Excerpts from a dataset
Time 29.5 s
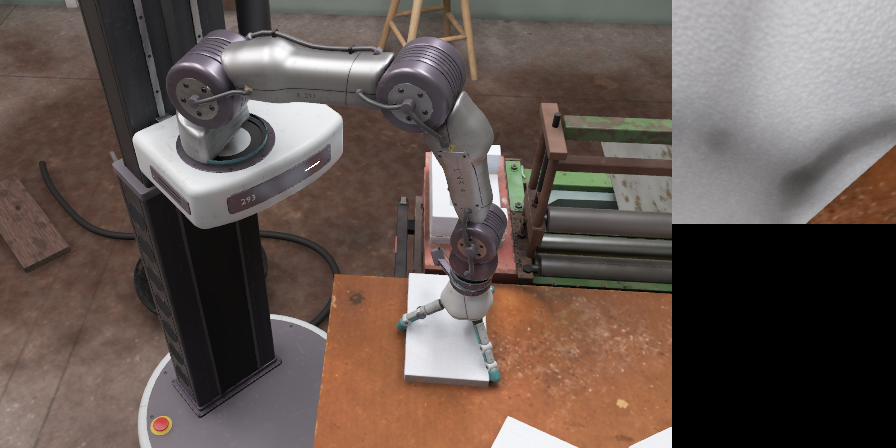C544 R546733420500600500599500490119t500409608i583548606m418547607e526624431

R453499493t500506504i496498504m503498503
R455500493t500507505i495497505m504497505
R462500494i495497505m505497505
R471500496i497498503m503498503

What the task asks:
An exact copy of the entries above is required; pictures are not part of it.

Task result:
Time 29.5 s
C544 R546733420500600500599500490119t500409608i583548606m418547607e526624431

R453499493t500506504i496498504m503498503
R455500493t500507505i495497505m504497505
R462500494i495497505m505497505
R471500496i497498503m503498503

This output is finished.